でも好きにしていいと言ったのは自分で、それを
「ごめんね…。こはる」
いつの間にか瞳に溜まっていた涙は、雫となって頬を辿る。
「首にキスをされたとき、ちょっとだけ怖いって思っちゃった。胡春ならいいと思ったのに、ダメだった。ごめん」
私は自分が思うより心が未熟なのかもしれない。
好きだから、胡春の好きにしてもらいたいと思ったのに、怖くなって。
胡春なら何だって許せると思っていたのに、実際はそうじゃなくて。
私たちの信頼関係を自分で壊してしまったと、思ったのだ。
上から抱きしめていた胡春は、そのまま私の隣に横たわる。
手の力が弱まって、もともと手があった場所には私の汗で湿っていた。
「ずっと、私の一番は胡春なのに…」
シーツに垂れていく涙を、胡春の温かい親指で拭ってくれる。
「うんん。
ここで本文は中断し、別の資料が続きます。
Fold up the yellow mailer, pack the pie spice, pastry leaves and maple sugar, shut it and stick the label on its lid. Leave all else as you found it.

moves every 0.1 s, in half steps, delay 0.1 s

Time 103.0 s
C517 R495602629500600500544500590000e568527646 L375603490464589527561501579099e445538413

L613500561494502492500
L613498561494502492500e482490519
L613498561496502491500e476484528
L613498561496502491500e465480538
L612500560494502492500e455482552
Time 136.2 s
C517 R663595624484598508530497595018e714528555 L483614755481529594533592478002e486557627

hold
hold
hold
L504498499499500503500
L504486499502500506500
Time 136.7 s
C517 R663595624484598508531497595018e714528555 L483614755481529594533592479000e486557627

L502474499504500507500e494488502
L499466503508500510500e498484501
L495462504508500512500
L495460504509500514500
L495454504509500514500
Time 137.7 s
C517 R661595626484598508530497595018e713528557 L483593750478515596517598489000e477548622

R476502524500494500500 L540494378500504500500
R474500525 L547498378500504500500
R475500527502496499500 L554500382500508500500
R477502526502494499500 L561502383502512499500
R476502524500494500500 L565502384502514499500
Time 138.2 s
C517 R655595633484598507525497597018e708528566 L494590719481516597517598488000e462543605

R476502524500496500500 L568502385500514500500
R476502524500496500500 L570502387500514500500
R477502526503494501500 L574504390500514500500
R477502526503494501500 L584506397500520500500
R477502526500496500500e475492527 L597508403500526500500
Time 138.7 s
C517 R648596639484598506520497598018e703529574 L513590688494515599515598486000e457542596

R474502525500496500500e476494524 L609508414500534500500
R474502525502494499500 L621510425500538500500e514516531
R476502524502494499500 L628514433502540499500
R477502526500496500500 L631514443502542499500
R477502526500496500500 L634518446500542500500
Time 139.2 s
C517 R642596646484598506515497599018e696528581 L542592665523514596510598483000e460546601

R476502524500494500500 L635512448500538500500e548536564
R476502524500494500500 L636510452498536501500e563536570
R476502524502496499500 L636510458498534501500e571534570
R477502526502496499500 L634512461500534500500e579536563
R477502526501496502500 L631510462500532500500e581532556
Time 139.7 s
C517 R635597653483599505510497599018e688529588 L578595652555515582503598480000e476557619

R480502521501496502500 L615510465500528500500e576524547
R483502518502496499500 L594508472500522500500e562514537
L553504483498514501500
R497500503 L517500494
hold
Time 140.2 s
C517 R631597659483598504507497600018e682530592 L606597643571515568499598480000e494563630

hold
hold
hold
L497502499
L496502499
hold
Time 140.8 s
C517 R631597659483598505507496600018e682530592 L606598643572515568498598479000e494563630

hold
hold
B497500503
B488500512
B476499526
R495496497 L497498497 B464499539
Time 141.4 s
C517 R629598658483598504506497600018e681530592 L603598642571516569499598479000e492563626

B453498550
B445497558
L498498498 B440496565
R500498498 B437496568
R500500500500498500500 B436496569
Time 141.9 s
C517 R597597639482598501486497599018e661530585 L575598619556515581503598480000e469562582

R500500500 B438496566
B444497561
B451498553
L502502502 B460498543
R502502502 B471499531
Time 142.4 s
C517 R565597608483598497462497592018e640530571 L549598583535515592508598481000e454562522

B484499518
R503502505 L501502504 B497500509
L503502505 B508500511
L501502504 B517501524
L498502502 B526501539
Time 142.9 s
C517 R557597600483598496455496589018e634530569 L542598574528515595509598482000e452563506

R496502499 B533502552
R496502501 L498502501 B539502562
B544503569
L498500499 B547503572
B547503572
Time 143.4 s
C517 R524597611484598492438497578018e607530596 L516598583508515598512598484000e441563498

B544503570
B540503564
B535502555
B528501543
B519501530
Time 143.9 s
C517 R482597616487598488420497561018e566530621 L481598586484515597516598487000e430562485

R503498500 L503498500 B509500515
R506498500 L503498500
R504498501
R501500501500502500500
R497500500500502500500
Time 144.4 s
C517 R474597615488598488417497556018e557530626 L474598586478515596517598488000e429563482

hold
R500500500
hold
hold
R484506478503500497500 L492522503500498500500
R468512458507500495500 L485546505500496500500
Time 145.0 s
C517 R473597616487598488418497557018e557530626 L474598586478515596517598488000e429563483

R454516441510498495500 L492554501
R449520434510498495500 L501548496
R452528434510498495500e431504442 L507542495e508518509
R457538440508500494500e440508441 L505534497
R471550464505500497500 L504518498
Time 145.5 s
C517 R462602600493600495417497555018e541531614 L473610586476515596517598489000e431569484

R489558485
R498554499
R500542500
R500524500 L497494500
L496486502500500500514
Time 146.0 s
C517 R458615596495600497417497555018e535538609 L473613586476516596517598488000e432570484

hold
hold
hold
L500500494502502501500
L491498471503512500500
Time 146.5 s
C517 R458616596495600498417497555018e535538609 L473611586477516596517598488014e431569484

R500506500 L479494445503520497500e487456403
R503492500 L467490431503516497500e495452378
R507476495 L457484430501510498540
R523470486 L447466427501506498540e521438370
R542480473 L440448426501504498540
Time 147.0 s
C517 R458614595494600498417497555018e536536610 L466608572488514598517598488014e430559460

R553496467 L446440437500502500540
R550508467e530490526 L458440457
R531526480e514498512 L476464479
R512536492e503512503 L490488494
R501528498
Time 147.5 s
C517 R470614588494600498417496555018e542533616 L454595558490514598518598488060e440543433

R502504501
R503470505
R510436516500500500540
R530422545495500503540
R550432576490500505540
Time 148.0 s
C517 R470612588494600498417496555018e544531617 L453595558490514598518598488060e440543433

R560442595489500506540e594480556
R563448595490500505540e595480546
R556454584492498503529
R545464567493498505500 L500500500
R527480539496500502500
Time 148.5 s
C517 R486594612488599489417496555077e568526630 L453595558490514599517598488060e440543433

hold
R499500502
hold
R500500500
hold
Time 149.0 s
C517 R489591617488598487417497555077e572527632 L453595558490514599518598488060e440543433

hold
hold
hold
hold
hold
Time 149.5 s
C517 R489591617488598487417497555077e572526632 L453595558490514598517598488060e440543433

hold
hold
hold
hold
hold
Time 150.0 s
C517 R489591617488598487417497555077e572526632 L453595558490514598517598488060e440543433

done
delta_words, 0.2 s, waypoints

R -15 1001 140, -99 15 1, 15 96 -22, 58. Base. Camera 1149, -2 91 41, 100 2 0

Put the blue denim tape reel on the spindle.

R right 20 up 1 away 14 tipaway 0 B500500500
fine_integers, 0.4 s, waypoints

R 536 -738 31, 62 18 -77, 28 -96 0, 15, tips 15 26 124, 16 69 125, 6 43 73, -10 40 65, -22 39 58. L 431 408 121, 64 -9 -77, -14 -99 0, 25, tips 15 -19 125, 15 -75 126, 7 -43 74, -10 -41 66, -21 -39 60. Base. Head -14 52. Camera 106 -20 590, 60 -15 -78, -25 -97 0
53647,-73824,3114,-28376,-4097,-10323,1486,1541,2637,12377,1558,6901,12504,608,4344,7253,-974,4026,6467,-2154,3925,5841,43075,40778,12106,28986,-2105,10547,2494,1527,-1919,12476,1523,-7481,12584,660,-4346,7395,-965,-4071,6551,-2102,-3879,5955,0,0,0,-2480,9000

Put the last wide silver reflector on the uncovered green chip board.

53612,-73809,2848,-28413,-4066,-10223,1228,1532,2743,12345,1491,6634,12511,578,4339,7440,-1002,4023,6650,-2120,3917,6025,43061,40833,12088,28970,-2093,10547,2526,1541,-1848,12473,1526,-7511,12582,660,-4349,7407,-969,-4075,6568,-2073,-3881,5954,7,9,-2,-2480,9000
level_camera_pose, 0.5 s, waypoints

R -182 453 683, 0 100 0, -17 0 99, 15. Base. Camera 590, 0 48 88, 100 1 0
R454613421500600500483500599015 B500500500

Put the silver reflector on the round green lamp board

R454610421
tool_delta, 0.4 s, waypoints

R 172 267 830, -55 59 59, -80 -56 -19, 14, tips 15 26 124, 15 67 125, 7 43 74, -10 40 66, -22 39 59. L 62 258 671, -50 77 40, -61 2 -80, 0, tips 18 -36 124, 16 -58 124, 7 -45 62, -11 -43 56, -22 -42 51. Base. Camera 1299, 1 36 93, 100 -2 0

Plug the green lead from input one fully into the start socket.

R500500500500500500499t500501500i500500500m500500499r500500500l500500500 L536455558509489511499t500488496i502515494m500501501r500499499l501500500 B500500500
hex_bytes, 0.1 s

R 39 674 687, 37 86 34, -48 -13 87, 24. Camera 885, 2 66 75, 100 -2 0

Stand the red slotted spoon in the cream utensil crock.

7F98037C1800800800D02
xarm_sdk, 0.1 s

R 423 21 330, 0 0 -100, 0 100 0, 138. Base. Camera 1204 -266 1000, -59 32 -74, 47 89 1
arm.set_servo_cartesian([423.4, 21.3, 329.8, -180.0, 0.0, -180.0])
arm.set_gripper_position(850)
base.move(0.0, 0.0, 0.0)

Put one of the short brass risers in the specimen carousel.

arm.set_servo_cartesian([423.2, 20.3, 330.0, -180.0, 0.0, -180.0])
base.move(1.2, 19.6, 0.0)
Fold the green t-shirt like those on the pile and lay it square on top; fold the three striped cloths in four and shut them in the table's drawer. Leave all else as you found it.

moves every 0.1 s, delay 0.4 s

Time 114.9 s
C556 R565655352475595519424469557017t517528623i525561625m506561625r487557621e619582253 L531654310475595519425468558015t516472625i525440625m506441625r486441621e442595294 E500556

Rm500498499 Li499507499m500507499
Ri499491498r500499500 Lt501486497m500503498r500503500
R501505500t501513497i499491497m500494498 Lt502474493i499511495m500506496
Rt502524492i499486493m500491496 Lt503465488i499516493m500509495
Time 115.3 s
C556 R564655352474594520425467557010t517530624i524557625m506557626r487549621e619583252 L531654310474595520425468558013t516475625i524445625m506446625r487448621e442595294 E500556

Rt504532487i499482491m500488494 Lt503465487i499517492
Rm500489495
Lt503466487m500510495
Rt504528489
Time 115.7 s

そうなら言ってくれれば良かったのに…」
「胡春のこと、好きなのに…。大好きなのに、ごめん」
私にはキスなんて背伸びをしすぎたのかもしれない。
嫌じゃないからという理由で、唇を交えて。よく考えれば、胡春の信頼を無下にするものだったかもしれない。
「私こそ…亜希の気持ちを考えられなくて、ごめん」
「うんん。胡春は悪くない。私がちゃんと言ってればこんなことにはならなかったから」
ずっと、止まっていた歯車が動き出すような、そんな感覚。
私の涙は一粒一粒胡春の親指に回収され、結局シーツに垂れてしまったものは一滴もなかったと思う。
最後にゆっくりと胡春はゆっくりと私を抱き寄せた。
その感覚はいつも通りのようで、そうでないような、心の隙間を補うものだった。